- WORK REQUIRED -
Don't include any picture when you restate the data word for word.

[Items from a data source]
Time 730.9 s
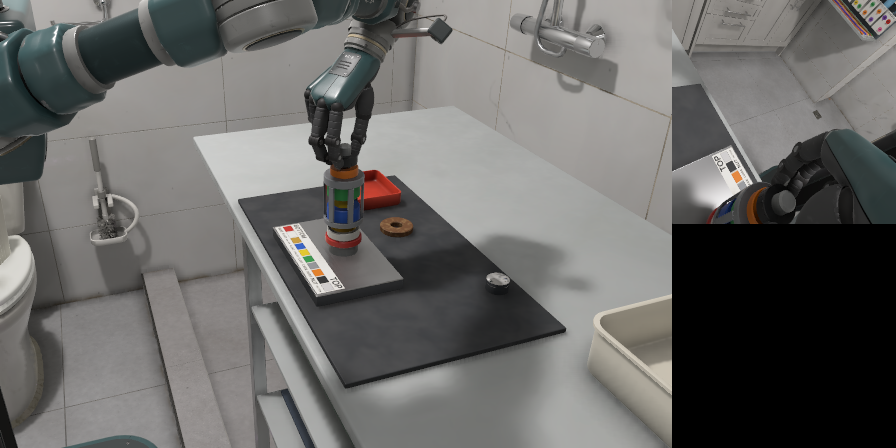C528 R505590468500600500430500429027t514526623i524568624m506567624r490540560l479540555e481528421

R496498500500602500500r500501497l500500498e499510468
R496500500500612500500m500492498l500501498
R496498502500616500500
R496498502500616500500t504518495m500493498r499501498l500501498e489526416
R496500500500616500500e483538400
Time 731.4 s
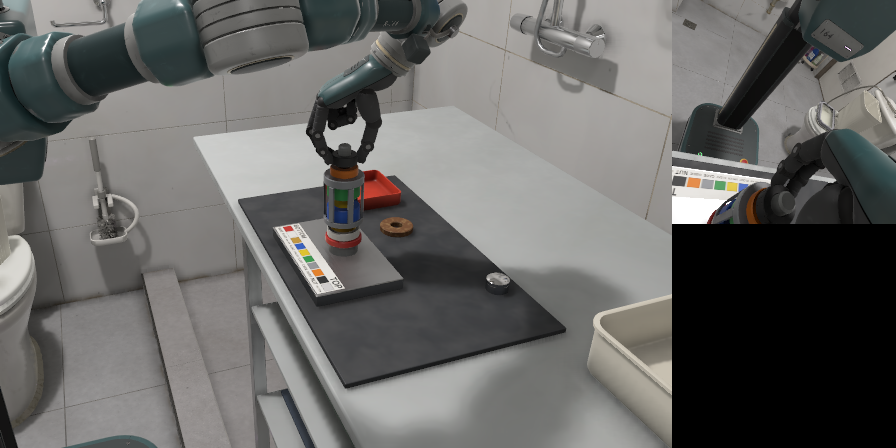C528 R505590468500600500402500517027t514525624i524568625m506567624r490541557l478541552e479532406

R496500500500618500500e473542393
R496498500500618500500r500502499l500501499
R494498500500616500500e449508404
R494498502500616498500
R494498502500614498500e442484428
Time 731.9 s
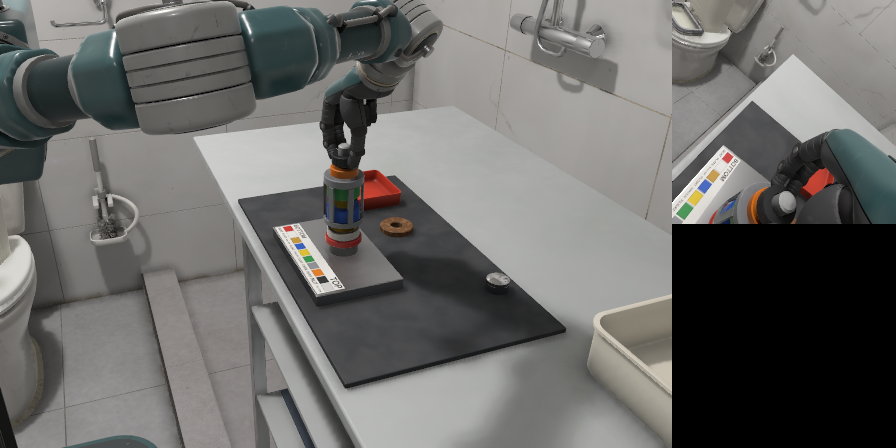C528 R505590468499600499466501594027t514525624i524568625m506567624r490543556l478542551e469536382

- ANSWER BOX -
Time 730.9 s
C528 R505590468500600500430500429027t514526623i524568624m506567624r490540560l479540555e481528421

R496498500500602500500r500501497l500500498e499510468
R496500500500612500500m500492498l500501498
R496498502500616500500
R496498502500616500500t504518495m500493498r499501498l500501498e489526416
R496500500500616500500e483538400
Time 731.4 s
C528 R505590468500600500402500517027t514525624i524568625m506567624r490541557l478541552e479532406

R496500500500618500500e473542393
R496498500500618500500r500502499l500501499
R494498500500616500500e449508404
R494498502500616498500
R494498502500614498500e442484428
Time 731.9 s
C528 R505590468499600499466501594027t514525624i524568625m506567624r490543556l478542551e469536382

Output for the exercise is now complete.